Я не любила, когда мне предлагали что-то новенькое; нахохлилась, тоже уставилась в окно: стала сосредоточенно искать звёзды. Звёзд не было, но глубоко в черноте было предчувствие туч: казалось, там внутри кто-то неспешно курил.
Голуби, такие же нахохлившиеся нахлебники, как и я, сидели намертво,  всем видом доказывая, что здесь их законное место.  Круглые глаза их почти не мигали.
- Нет никакой Атлантиды. Где её сады и мифы? Мы знаем вещи Крита и Микен, знаем Грецию. Где же остатки Атлантиды?
Я вдруг ясно поняла, что если не пойду учиться, то всё, всё это утонет. И ничегошеньки от меня не найдут, и я сама себя не найду.
От Атлантиды, которой не было, осталась история, и, если я запишу, останется этот разговор (надо начать записывать!). А от меня, живой, голодной, вечно страдающей, ничего не останется, да и сейчас уже ничего нет.
И тут я испугалась по-настоящему.
Темень напряглась, с океанской силой упёрлась в стекло. «Сейчас лопнет», – подумала я. Красные глаза искали цель. Ольга, будто почувствовав что-то, сказала:
- Устала я.
Она подобрала широкое узорное платье, села, закурила. Свет на кухне стал густым, залил патиной кастрюли и половники, узоры и дворцы, цветы её платья, полные руки и тонкие, будто детский пушок, серебристые волосы.
- Я пойду учиться, а потом напишу что-нибудь на важную тему. Например, про Атлантиду.
- Её не было. Напиши о том, что было.
- А ты мне поможешь?
Она помолчала, снова пристально посмотрела в темноту.
- На первых порах, конечно, помогу.
И она помогла. Я приходила к ней после учёбы, восторженная, самоуверенная, рассказывала ей то, что она и так знала, и она, улыбаясь, слушала: её трогал мой пыл.

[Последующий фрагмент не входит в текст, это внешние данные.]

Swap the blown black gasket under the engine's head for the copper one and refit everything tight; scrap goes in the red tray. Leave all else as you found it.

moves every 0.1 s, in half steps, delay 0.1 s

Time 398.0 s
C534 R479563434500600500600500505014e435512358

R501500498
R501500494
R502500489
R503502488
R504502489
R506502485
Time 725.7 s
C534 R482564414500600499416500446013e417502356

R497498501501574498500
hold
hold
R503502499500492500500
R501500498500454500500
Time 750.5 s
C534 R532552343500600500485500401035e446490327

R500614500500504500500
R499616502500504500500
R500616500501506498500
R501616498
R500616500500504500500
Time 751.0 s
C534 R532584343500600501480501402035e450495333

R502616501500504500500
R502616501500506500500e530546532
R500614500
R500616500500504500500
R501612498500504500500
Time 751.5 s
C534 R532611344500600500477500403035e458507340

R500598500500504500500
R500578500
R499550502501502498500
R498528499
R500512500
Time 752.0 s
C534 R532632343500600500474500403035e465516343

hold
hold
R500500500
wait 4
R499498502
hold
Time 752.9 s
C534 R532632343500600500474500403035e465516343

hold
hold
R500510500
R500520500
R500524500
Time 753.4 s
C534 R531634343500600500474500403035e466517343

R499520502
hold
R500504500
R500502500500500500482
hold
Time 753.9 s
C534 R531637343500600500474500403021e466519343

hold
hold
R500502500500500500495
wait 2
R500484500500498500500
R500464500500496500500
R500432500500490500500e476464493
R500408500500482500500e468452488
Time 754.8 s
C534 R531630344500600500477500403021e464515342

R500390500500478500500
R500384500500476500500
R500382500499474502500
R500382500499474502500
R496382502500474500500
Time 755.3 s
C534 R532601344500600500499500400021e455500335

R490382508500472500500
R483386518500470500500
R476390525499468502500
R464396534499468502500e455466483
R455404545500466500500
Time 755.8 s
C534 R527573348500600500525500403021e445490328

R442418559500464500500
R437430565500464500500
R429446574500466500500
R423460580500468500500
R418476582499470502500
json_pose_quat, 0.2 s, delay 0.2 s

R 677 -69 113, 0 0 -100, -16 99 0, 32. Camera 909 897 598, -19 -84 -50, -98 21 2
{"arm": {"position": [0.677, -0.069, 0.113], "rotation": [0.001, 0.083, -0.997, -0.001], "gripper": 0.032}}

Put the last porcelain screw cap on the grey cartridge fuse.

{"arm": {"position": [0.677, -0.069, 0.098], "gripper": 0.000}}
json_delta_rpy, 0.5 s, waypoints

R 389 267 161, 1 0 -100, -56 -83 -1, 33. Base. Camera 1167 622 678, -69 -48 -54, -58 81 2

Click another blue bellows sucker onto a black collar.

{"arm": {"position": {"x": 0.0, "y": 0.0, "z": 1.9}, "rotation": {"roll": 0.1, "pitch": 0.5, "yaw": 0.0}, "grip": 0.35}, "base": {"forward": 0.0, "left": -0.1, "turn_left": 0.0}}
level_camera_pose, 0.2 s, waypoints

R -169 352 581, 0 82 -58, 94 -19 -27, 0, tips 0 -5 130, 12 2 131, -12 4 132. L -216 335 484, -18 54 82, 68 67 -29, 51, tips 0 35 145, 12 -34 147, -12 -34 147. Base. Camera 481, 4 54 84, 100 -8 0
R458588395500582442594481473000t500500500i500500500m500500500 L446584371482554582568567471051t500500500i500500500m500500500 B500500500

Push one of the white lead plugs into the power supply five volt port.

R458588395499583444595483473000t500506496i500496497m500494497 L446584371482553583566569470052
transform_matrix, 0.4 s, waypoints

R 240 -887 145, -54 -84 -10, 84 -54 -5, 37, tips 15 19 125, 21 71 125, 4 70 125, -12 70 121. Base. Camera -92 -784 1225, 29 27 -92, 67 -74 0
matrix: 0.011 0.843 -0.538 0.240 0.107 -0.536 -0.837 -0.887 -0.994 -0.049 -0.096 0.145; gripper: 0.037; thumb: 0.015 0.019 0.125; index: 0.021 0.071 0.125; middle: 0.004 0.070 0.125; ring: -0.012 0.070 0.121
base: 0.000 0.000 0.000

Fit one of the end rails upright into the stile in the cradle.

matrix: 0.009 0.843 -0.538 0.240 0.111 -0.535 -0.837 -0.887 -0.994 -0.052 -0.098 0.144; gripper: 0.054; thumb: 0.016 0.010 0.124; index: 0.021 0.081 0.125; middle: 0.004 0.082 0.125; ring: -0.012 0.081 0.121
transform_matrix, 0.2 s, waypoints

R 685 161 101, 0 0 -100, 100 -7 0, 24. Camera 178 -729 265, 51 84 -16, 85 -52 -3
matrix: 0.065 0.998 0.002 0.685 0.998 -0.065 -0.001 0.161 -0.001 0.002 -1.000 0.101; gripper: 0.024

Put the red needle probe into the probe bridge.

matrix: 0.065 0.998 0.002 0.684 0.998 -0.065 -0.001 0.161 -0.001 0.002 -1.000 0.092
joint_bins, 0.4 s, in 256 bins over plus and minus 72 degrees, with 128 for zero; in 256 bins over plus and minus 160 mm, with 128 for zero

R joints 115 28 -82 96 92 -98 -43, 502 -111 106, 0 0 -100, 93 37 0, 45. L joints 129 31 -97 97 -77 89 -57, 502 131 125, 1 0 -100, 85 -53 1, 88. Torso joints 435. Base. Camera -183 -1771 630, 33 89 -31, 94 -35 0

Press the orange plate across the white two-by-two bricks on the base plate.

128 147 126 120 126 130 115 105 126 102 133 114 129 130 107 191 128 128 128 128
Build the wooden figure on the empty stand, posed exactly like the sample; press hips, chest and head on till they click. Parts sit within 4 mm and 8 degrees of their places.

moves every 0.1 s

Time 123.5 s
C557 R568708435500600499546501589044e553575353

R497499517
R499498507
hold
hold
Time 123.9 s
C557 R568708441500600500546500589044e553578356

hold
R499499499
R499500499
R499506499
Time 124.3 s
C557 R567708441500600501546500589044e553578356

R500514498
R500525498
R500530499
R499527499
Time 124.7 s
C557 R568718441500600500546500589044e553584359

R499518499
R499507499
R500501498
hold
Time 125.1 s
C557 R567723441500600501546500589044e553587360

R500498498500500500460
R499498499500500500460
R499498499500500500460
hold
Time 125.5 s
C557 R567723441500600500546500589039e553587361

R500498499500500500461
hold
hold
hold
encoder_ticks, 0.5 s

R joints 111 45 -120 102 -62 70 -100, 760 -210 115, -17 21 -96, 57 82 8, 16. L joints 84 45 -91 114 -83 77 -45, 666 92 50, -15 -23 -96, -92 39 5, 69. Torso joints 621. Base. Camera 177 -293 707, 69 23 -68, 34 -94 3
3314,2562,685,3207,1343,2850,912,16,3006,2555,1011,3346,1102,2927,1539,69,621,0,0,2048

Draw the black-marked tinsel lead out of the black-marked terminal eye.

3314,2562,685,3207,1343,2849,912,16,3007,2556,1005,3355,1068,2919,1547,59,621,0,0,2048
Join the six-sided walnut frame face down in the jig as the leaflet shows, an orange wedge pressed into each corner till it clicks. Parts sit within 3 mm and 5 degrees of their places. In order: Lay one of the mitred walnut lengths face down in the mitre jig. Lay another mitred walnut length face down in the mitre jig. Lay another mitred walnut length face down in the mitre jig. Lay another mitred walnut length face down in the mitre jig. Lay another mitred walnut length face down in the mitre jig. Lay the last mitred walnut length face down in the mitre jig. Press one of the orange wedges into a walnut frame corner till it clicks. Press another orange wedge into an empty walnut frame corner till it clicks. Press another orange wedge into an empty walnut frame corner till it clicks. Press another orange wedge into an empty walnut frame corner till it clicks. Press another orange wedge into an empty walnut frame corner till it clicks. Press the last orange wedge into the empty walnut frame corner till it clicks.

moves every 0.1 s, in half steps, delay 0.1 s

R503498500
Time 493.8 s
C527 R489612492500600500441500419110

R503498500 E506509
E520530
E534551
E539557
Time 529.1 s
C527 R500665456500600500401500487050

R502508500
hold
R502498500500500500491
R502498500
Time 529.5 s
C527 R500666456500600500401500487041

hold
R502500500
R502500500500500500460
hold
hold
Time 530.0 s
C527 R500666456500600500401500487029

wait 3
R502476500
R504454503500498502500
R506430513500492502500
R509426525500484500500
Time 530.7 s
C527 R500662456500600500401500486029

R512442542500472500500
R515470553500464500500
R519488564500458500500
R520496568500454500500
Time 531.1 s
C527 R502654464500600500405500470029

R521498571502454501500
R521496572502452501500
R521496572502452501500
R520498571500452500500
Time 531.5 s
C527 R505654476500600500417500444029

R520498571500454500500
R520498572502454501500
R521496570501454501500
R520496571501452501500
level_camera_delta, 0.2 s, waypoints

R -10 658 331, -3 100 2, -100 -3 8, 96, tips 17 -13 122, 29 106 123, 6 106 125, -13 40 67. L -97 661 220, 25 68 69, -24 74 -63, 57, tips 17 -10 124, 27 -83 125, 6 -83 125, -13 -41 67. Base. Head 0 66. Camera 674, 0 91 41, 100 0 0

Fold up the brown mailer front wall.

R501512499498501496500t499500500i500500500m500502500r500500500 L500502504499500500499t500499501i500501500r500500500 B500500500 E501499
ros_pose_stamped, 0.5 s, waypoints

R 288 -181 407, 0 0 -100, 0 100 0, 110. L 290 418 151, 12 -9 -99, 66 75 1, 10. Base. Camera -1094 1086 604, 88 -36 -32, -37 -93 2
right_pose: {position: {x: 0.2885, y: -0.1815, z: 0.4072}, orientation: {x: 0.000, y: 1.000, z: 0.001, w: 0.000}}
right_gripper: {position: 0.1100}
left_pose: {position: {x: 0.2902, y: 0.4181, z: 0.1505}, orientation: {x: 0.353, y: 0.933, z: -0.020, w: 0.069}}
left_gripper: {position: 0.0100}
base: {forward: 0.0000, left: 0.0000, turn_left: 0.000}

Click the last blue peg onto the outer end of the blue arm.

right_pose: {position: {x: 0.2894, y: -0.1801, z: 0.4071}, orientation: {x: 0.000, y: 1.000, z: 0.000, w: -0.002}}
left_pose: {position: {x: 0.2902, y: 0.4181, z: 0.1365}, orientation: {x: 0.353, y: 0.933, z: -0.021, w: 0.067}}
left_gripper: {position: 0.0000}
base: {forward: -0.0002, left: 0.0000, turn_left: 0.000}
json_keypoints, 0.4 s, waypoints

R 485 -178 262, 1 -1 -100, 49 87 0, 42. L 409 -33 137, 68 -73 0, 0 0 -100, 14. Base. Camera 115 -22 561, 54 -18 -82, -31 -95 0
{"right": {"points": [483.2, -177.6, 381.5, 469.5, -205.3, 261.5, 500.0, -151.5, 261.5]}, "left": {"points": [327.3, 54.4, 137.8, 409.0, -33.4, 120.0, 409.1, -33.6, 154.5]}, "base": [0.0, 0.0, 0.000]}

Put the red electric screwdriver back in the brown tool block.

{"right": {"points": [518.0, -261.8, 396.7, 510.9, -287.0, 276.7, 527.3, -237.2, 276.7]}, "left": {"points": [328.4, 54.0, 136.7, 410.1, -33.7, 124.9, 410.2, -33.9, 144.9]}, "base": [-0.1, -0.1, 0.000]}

Закаты, обрамлённые Ольгиным окном, обрели холсты, разжились золотыми рамами. Кисть, что твоё серебряное копытце, всё била и била о холст, краски играли солнцем и луной, фрески на сводах церквей раскрыли радужные крыла, и святые смотрели мне в глаза светло и ласково.
Красота отворилась как рана, и я не хотела её лечить.
И тут Ольга заболела.
Я звонила, но приходить перестала. Мне казалось, ей не до меня. Может, просто казалось. Я была слишком труслива, чтобы расслышать её просьбу.
Трусость – мерзкая штука. Она как нож, тонкой стружкой срезающий с тебя живую кожу. Каждый раз, когда я собиралась к Ольге, у меня начинала болеть голова, как будто кто-то невидимый мягко давит на жироль, пристроенный к макушке… Я замирала от страха, пряталась, снова не шла.
Трусость делает тебя неподвижной, оставляя только боль. 
Каждый раз, когда я не шла к ней, Ольгина кухня меркла, забывалась, теряла свет. Огромный мир, чудесным образом сгущенный под кухонной лампой, погружался во мрак, и вот уже темнота ломится мне в виски, угрожая затопить всё, что живо помнится.
И даже сейчас, когда я пишу, страх не даёт вспоминать, как я её любила.
Но вспомнить необходимо.
Любить, любить, пока мы живы, даже если страшно, даже если раны кровят, не закрываются! Пусть на тебе будут отметины, пусть шрам на  шраме, ожоги, болячки – всё это магнитики покорённых стран и сердец, весь вес жизни, знаки-напоминания: ты шла, и жизнь была большой.
Ольгина кухня, моя Атлантида, уходит на дно, и тонкая струйка её сигареты струится из глубины, будто вздох, будто прощание.
Я так скучаю по тебе.
Все мои истории лишь попытка вспомнить твою кухню.
Знаешь, я теперь не боюсь сумерек, я смотрю, смотрю в глубину твоего окна, я вижу и пишу, пишу и вижу.
Все мои слова лишь слабое отражение твоих слов.
Когда я закрываю глаза и открываю рот, мягкие белые пальцы подносят к моим губам жемчужный  шарик сыра.
Я всё так же ем из твоих рук.
И когда сумерки пробьют окно, я шагну в темноту и пойду на дым твоей сигареты.